Why do we hear that Text Messaging (SMS) is not acceptable in health care? What aspects of it aren’t good for medicine? Is there some technical flaw? Do we really understand all the issues?
I decided to look into the matter, and would like to summarize this mainly for doctors and clinical people. I’ll avoid using terms like protocol payloads and PDUs of GSM networks.
SMS is the industry term for Simple Messaging Service, a technology designed about 30 years ago and designed to operate internationally by phone providers. The familiar 140-character limit that still exists on Twitter even to this day traces back to this standard. Today, most of us refer to SMS and Text Messaging as the same thing.
Known SMS Security Issues
According to the Wikipedia article on SMS;
- Your Message is Exposed Over the Air: We must remember that anything that goes over the airwaves can be captured and then analyzed. While encryption is applied when your messages are exchanged, until 3G was introduced, it was quite easy to decipher mobile messages. In 3G and above the whole authentication and encryption have been revamped. One caveat is that you may not know if you are in 3G/4G mode; your phone can switch into 2G, for example, when you exhausted your data quota, or in a remote area where 3G is still not available.
- Messages are Stored First: Because you could be offline for a while, the carrier must store the message on its computers until it can contact your phone again. If someone is able to break in, or steal your phone this can expose your messages.
- Messages Can Hop Through Various Networks: This is not a direct point-to-point communication. Messages will go through various points in the network that you do not control. Someone could record the traffic and abuse it.
- Destination Identity Cannot Be Confirmed: There is no real confirmation that the recipient is indeed the person to whom you want to send the message. In other words, you can send a message to a wrong number, and it would be too late.
- Identity of Message Source Can Be Faked: Just as Caller IDs can also be faked, so can the source of the SMS message. Someone can use a caller ID of a doctor or a family member of a patient you know to get some important info.

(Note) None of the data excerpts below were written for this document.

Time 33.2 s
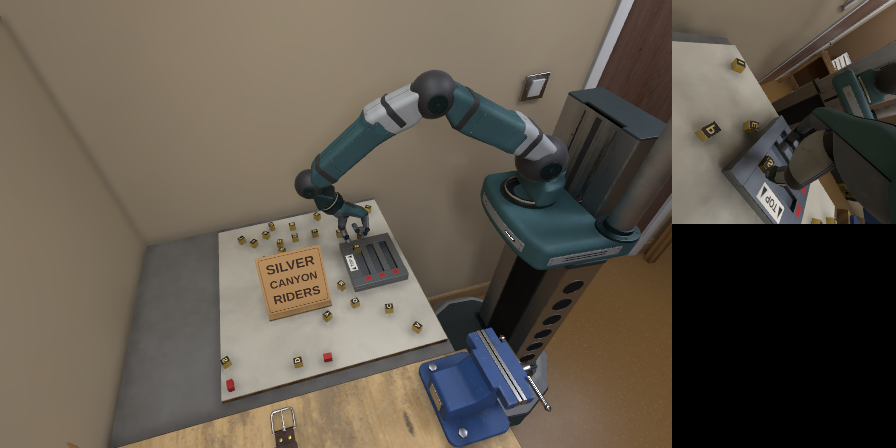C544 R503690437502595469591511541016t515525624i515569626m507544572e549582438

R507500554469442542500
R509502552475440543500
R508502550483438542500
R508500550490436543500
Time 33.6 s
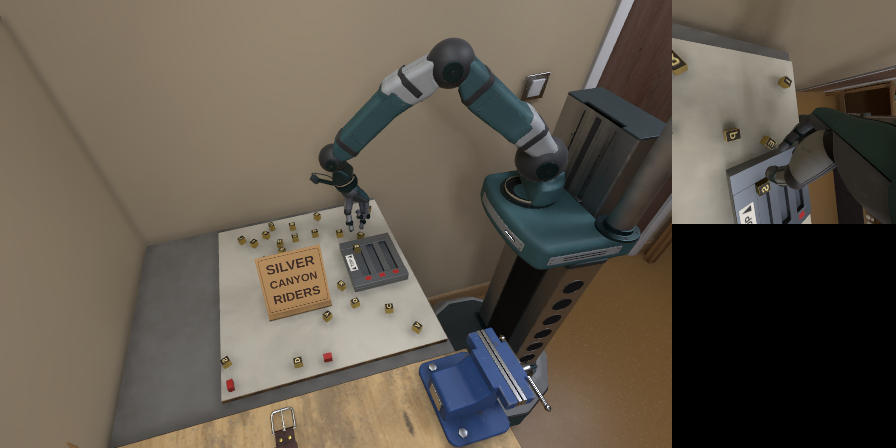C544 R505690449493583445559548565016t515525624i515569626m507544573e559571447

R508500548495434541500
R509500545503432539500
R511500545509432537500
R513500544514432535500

Is SMS Really That Bad for Security?
Using text messaging exposes you to many security issues, but don’t lose sleep over this. Most messages are exchanged without an incident.

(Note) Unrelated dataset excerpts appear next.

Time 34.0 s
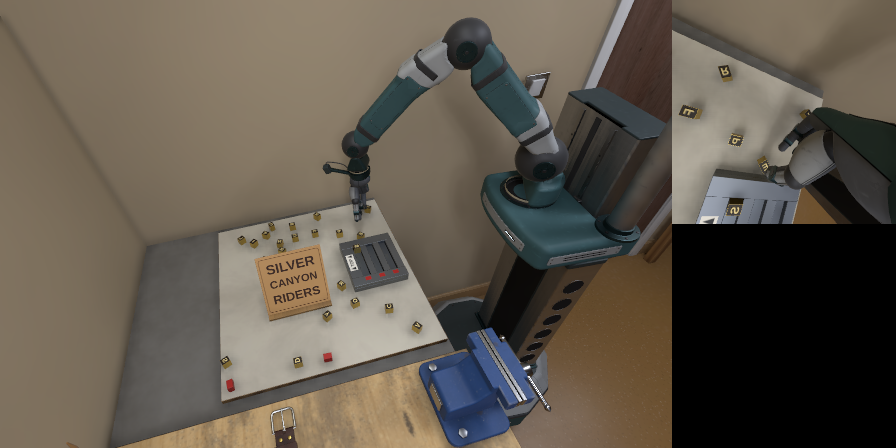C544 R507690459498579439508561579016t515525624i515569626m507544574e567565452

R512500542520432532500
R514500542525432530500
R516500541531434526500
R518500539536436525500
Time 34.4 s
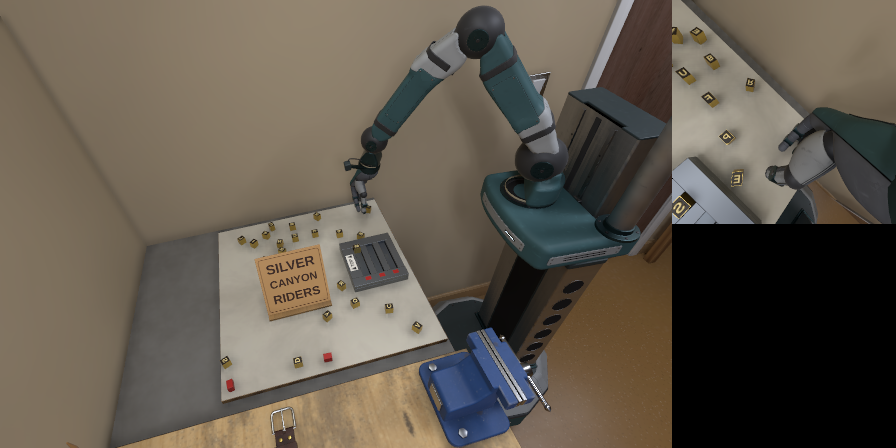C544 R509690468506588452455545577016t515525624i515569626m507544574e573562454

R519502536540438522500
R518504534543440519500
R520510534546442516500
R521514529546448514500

But it is time to move to a more secure solution where the access is controlled by you or your hospital's administrator; that you have an assurance of exactly who you are communicating with; and data are always encrypted from the moment you push the "send" button.

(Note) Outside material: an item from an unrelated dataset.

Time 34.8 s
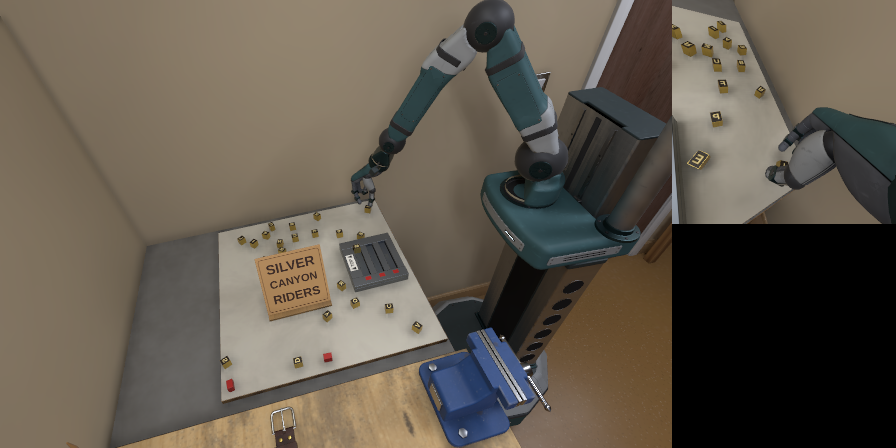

For HIPAA, you need to have additional security related controls such as being able to audit your medical information distribution and sharing activities. This would normally require a more healthcare dedicated system such as your EHR, PACS or our medically dedicated mobile photo solutions.
What We Recommend
First and most importantly, the majority of security breaches are due to the mismanagement of security practices. For example, do you change your office internal WiFi password when an employee quits? My other blog post, Seven Essential Low Tech Practices for Security Compliance, touches on this issue. Correct those “people” issues first.
There are many great secure messaging and sharing services out there and many of them are free or have great free trial programs. So why keep taking the risk? I would search for “Secure Messaging” or “Secure Photo Sharing” on your search engine and try them out.